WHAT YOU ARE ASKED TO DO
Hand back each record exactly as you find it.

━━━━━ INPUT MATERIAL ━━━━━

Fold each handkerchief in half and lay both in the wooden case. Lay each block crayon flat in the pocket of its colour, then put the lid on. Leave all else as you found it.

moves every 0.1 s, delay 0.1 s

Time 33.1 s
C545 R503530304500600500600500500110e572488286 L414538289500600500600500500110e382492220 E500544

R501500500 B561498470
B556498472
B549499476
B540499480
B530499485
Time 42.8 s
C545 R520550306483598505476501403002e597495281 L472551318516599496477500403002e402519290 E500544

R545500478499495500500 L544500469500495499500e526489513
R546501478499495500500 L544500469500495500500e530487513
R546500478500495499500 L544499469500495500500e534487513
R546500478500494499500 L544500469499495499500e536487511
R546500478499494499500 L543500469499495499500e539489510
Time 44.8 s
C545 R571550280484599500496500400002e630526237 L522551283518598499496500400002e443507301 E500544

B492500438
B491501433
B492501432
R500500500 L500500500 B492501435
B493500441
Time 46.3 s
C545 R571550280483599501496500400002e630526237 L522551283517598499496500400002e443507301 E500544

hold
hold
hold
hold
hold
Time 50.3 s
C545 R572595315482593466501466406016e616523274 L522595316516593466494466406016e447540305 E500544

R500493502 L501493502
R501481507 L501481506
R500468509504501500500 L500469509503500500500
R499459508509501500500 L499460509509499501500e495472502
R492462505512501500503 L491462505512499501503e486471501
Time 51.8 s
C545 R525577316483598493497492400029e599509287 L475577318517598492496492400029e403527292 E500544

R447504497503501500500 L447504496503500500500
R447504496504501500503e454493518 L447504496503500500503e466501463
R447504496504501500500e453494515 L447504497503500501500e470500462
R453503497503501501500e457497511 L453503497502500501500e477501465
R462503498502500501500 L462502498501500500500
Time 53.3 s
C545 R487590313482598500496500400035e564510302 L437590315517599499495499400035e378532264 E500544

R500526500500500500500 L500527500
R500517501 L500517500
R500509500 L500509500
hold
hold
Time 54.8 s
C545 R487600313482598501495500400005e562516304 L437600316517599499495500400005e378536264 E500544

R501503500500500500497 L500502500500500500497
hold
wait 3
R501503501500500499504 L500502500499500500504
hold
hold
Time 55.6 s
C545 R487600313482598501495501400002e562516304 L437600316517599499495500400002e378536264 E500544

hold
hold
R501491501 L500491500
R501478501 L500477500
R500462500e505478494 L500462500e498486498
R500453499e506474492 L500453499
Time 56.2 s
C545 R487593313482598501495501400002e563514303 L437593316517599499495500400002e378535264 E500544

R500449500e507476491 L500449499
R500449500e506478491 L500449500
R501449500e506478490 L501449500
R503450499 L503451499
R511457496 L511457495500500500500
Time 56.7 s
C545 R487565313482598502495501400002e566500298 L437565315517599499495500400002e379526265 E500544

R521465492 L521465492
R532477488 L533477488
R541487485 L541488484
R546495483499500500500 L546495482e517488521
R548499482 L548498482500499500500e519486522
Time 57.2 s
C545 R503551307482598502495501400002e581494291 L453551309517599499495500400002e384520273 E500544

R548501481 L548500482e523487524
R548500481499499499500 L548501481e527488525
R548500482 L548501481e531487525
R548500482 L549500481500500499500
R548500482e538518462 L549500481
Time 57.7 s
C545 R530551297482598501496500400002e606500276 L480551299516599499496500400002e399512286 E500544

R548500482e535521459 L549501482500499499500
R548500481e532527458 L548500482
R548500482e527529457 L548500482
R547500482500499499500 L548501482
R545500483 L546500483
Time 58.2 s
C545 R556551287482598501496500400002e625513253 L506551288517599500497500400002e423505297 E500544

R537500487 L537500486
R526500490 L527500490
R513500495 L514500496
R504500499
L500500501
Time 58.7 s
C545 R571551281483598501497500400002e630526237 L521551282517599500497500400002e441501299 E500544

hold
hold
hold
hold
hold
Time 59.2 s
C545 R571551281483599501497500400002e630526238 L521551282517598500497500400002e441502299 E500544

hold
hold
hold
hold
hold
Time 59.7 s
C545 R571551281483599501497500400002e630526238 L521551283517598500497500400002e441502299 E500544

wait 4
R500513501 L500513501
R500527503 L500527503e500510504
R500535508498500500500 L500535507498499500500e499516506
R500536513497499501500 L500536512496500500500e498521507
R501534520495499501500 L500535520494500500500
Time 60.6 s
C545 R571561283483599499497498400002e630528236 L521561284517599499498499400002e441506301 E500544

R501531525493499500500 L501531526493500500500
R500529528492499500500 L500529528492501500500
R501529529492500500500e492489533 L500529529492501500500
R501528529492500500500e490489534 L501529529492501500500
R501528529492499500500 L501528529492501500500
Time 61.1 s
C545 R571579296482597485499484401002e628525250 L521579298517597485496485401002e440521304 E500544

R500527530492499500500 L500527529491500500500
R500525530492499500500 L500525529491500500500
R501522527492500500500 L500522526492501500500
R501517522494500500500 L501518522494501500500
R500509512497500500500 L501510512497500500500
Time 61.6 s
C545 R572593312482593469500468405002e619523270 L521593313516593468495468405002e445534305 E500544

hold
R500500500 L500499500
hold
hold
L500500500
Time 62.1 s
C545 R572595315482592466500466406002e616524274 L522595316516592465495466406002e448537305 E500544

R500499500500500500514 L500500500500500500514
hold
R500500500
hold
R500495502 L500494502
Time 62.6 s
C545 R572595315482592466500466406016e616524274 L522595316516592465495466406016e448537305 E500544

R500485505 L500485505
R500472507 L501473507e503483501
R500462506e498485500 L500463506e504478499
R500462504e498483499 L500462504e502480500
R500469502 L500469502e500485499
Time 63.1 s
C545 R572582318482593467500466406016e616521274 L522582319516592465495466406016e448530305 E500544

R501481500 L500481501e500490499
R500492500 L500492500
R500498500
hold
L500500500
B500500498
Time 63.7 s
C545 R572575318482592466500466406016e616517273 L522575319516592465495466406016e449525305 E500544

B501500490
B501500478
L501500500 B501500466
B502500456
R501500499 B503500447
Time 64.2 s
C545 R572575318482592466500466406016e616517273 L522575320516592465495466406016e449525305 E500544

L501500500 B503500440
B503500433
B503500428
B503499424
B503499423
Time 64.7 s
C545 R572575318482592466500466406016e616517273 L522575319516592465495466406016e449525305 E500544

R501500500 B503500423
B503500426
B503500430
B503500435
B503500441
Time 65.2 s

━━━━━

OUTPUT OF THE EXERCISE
Fold each handkerchief in half and lay both in the wooden case. Lay each block crayon flat in the pocket of its colour, then put the lid on. Leave all else as you found it.

moves every 0.1 s, delay 0.1 s

Time 33.1 s
C545 R503530304500600500600500500110e572488286 L414538289500600500600500500110e382492220 E500544

R501500500 B561498470
B556498472
B549499476
B540499480
B530499485
Time 42.8 s
C545 R520550306483598505476501403002e597495281 L472551318516599496477500403002e402519290 E500544

R545500478499495500500 L544500469500495499500e526489513
R546501478499495500500 L544500469500495500500e530487513
R546500478500495499500 L544499469500495500500e534487513
R546500478500494499500 L544500469499495499500e536487511
R546500478499494499500 L543500469499495499500e539489510
Time 44.8 s
C545 R571550280484599500496500400002e630526237 L522551283518598499496500400002e443507301 E500544

B492500438
B491501433
B492501432
R500500500 L500500500 B492501435
B493500441
Time 46.3 s
C545 R571550280483599501496500400002e630526237 L522551283517598499496500400002e443507301 E500544

hold
hold
hold
hold
hold
Time 50.3 s
C545 R572595315482593466501466406016e616523274 L522595316516593466494466406016e447540305 E500544

R500493502 L501493502
R501481507 L501481506
R500468509504501500500 L500469509503500500500
R499459508509501500500 L499460509509499501500e495472502
R492462505512501500503 L491462505512499501503e486471501
Time 51.8 s
C545 R525577316483598493497492400029e599509287 L475577318517598492496492400029e403527292 E500544

R447504497503501500500 L447504496503500500500
R447504496504501500503e454493518 L447504496503500500503e466501463
R447504496504501500500e453494515 L447504497503500501500e470500462
R453503497503501501500e457497511 L453503497502500501500e477501465
R462503498502500501500 L462502498501500500500
Time 53.3 s
C545 R487590313482598500496500400035e564510302 L437590315517599499495499400035e378532264 E500544

R500526500500500500500 L500527500
R500517501 L500517500
R500509500 L500509500
hold
hold
Time 54.8 s
C545 R487600313482598501495500400005e562516304 L437600316517599499495500400005e378536264 E500544

R501503500500500500497 L500502500500500500497
hold
wait 3
R501503501500500499504 L500502500499500500504
hold
hold
Time 55.6 s
C545 R487600313482598501495501400002e562516304 L437600316517599499495500400002e378536264 E500544

hold
hold
R501491501 L500491500
R501478501 L500477500
R500462500e505478494 L500462500e498486498
R500453499e506474492 L500453499
Time 56.2 s
C545 R487593313482598501495501400002e563514303 L437593316517599499495500400002e378535264 E500544

R500449500e507476491 L500449499
R500449500e506478491 L500449500
R501449500e506478490 L501449500
R503450499 L503451499
R511457496 L511457495500500500500
Time 56.7 s
C545 R487565313482598502495501400002e566500298 L437565315517599499495500400002e379526265 E500544

R521465492 L521465492
R532477488 L533477488
R541487485 L541488484
R546495483499500500500 L546495482e517488521
R548499482 L548498482500499500500e519486522
Time 57.2 s
C545 R503551307482598502495501400002e581494291 L453551309517599499495500400002e384520273 E500544

R548501481 L548500482e523487524
R548500481499499499500 L548501481e527488525
R548500482 L548501481e531487525
R548500482 L549500481500500499500
R548500482e538518462 L549500481
Time 57.7 s
C545 R530551297482598501496500400002e606500276 L480551299516599499496500400002e399512286 E500544

R548500482e535521459 L549501482500499499500
R548500481e532527458 L548500482
R548500482e527529457 L548500482
R547500482500499499500 L548501482
R545500483 L546500483
Time 58.2 s
C545 R556551287482598501496500400002e625513253 L506551288517599500497500400002e423505297 E500544

R537500487 L537500486
R526500490 L527500490
R513500495 L514500496
R504500499
L500500501
Time 58.7 s
C545 R571551281483598501497500400002e630526237 L521551282517599500497500400002e441501299 E500544

hold
hold
hold
hold
hold
Time 59.2 s
C545 R571551281483599501497500400002e630526238 L521551282517598500497500400002e441502299 E500544

hold
hold
hold
hold
hold
Time 59.7 s
C545 R571551281483599501497500400002e630526238 L521551283517598500497500400002e441502299 E500544

wait 4
R500513501 L500513501
R500527503 L500527503e500510504
R500535508498500500500 L500535507498499500500e499516506
R500536513497499501500 L500536512496500500500e498521507
R501534520495499501500 L500535520494500500500
Time 60.6 s
C545 R571561283483599499497498400002e630528236 L521561284517599499498499400002e441506301 E500544

R501531525493499500500 L501531526493500500500
R500529528492499500500 L500529528492501500500
R501529529492500500500e492489533 L500529529492501500500
R501528529492500500500e490489534 L501529529492501500500
R501528529492499500500 L501528529492501500500
Time 61.1 s
C545 R571579296482597485499484401002e628525250 L521579298517597485496485401002e440521304 E500544

R500527530492499500500 L500527529491500500500
R500525530492499500500 L500525529491500500500
R501522527492500500500 L500522526492501500500
R501517522494500500500 L501518522494501500500
R500509512497500500500 L501510512497500500500
Time 61.6 s
C545 R572593312482593469500468405002e619523270 L521593313516593468495468405002e445534305 E500544

hold
R500500500 L500499500
hold
hold
L500500500
Time 62.1 s
C545 R572595315482592466500466406002e616524274 L522595316516592465495466406002e448537305 E500544

R500499500500500500514 L500500500500500500514
hold
R500500500
hold
R500495502 L500494502
Time 62.6 s
C545 R572595315482592466500466406016e616524274 L522595316516592465495466406016e448537305 E500544

R500485505 L500485505
R500472507 L501473507e503483501
R500462506e498485500 L500463506e504478499
R500462504e498483499 L500462504e502480500
R500469502 L500469502e500485499
Time 63.1 s
C545 R572582318482593467500466406016e616521274 L522582319516592465495466406016e448530305 E500544

R501481500 L500481501e500490499
R500492500 L500492500
R500498500
hold
L500500500
B500500498
Time 63.7 s
C545 R572575318482592466500466406016e616517273 L522575319516592465495466406016e449525305 E500544

B501500490
B501500478
L501500500 B501500466
B502500456
R501500499 B503500447
Time 64.2 s
C545 R572575318482592466500466406016e616517273 L522575320516592465495466406016e449525305 E500544

L501500500 B503500440
B503500433
B503500428
B503499424
B503499423
Time 64.7 s
C545 R572575318482592466500466406016e616517273 L522575319516592465495466406016e449525305 E500544

R501500500 B503500423
B503500426
B503500430
B503500435
B503500441
Time 65.2 s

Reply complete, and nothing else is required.